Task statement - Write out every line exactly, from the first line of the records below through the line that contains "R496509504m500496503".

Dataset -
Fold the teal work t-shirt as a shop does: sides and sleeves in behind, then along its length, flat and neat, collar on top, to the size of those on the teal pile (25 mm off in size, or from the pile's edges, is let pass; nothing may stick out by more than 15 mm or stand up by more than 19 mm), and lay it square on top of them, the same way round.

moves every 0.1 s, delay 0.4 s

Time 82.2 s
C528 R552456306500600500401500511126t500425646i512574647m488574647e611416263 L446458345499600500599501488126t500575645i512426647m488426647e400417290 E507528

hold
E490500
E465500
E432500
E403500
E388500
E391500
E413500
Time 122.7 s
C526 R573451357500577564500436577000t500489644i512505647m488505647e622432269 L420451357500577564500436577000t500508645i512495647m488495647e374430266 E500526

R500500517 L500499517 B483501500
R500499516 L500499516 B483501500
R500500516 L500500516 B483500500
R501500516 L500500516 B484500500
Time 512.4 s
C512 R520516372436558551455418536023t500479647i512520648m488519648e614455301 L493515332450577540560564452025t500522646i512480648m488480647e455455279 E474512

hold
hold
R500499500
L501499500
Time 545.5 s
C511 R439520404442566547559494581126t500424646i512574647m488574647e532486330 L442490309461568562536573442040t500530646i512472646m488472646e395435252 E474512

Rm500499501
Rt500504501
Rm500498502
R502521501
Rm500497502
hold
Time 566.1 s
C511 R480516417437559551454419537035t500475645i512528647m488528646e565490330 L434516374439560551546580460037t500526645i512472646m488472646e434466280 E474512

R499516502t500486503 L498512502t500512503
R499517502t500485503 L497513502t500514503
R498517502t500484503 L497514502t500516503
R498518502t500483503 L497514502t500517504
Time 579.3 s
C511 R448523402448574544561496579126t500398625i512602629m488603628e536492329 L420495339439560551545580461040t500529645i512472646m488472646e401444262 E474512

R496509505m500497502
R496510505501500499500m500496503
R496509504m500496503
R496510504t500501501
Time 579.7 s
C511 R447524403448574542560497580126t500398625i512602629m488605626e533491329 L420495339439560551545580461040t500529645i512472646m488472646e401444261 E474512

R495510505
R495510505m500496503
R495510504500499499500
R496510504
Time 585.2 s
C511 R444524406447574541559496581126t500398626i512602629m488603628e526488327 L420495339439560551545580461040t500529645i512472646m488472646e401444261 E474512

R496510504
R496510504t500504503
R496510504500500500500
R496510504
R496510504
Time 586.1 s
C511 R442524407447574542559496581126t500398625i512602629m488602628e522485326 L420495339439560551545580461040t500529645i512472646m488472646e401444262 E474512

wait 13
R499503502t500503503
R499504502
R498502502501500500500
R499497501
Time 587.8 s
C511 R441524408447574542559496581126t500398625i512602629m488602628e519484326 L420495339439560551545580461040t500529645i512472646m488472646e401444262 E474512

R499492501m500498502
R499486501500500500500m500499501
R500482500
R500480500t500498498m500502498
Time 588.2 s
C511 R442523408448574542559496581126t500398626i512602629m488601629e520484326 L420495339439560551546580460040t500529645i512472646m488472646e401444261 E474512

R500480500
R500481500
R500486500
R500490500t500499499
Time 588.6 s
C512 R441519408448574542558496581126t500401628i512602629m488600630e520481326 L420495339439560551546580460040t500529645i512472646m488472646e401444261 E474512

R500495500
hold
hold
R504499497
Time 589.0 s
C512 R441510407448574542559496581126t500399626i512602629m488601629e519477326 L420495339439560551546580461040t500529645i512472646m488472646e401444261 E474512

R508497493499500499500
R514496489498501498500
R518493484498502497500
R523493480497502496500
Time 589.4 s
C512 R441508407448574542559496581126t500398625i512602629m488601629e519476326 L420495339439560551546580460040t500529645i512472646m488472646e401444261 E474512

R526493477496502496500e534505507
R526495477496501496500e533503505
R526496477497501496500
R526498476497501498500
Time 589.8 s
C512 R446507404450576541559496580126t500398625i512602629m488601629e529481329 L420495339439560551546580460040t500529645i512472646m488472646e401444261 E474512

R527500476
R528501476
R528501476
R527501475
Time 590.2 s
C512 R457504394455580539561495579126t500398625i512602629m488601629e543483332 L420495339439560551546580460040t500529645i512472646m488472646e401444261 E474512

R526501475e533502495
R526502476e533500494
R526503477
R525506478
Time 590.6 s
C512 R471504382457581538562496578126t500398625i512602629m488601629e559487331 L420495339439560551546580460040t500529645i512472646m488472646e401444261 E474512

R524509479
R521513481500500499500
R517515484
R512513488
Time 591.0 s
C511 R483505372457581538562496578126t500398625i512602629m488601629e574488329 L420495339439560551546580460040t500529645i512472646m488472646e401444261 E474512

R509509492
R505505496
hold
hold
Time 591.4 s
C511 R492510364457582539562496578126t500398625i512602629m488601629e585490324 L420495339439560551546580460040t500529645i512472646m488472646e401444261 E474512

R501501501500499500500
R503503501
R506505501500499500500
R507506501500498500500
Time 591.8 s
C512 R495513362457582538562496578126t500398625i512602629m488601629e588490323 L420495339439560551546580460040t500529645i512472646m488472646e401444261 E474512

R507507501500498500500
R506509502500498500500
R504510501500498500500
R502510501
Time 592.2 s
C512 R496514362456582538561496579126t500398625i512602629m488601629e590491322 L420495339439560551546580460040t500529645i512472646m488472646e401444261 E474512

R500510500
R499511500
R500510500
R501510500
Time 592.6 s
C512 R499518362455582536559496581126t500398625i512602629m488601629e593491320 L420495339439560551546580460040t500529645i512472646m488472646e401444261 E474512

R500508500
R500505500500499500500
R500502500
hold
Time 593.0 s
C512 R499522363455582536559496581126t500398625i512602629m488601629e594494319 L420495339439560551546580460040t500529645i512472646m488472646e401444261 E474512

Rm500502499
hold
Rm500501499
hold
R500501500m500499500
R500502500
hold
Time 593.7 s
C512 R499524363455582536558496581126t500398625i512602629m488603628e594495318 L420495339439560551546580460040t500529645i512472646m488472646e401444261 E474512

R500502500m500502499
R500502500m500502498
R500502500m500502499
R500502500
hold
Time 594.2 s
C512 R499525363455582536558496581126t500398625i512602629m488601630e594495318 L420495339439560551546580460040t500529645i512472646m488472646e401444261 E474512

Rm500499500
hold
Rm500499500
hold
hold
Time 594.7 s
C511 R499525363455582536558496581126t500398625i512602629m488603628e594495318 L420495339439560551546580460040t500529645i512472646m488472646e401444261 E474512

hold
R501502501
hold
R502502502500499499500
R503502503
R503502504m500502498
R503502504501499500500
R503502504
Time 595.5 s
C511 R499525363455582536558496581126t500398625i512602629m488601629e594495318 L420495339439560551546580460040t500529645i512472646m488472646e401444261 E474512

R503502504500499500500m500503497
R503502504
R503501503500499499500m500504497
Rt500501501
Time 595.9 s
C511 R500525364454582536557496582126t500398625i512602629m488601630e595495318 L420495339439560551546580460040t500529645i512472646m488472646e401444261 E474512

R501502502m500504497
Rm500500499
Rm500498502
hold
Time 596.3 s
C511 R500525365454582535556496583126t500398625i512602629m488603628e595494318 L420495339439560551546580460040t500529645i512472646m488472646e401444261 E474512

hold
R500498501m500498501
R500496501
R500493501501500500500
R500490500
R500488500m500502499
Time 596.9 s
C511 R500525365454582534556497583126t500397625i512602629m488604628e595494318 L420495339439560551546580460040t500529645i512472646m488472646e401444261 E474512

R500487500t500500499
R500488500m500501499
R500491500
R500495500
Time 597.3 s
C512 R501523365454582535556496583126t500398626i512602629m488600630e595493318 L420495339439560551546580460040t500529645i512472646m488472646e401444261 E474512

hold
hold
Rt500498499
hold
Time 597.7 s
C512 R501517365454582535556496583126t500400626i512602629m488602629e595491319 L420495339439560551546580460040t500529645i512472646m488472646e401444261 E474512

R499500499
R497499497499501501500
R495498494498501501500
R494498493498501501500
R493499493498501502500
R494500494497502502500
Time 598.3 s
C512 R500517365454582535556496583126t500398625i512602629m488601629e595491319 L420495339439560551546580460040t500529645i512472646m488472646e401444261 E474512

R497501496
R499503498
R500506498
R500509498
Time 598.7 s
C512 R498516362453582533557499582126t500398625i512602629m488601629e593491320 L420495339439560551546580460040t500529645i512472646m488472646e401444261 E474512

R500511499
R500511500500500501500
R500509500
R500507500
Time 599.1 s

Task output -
Fold the teal work t-shirt as a shop does: sides and sleeves in behind, then along its length, flat and neat, collar on top, to the size of those on the teal pile (25 mm off in size, or from the pile's edges, is let pass; nothing may stick out by more than 15 mm or stand up by more than 19 mm), and lay it square on top of them, the same way round.

moves every 0.1 s, delay 0.4 s

Time 82.2 s
C528 R552456306500600500401500511126t500425646i512574647m488574647e611416263 L446458345499600500599501488126t500575645i512426647m488426647e400417290 E507528

hold
E490500
E465500
E432500
E403500
E388500
E391500
E413500
Time 122.7 s
C526 R573451357500577564500436577000t500489644i512505647m488505647e622432269 L420451357500577564500436577000t500508645i512495647m488495647e374430266 E500526

R500500517 L500499517 B483501500
R500499516 L500499516 B483501500
R500500516 L500500516 B483500500
R501500516 L500500516 B484500500
Time 512.4 s
C512 R520516372436558551455418536023t500479647i512520648m488519648e614455301 L493515332450577540560564452025t500522646i512480648m488480647e455455279 E474512

hold
hold
R500499500
L501499500
Time 545.5 s
C511 R439520404442566547559494581126t500424646i512574647m488574647e532486330 L442490309461568562536573442040t500530646i512472646m488472646e395435252 E474512

Rm500499501
Rt500504501
Rm500498502
R502521501
Rm500497502
hold
Time 566.1 s
C511 R480516417437559551454419537035t500475645i512528647m488528646e565490330 L434516374439560551546580460037t500526645i512472646m488472646e434466280 E474512

R499516502t500486503 L498512502t500512503
R499517502t500485503 L497513502t500514503
R498517502t500484503 L497514502t500516503
R498518502t500483503 L497514502t500517504
Time 579.3 s
C511 R448523402448574544561496579126t500398625i512602629m488603628e536492329 L420495339439560551545580461040t500529645i512472646m488472646e401444262 E474512

R496509505m500497502
R496510505501500499500m500496503
R496509504m500496503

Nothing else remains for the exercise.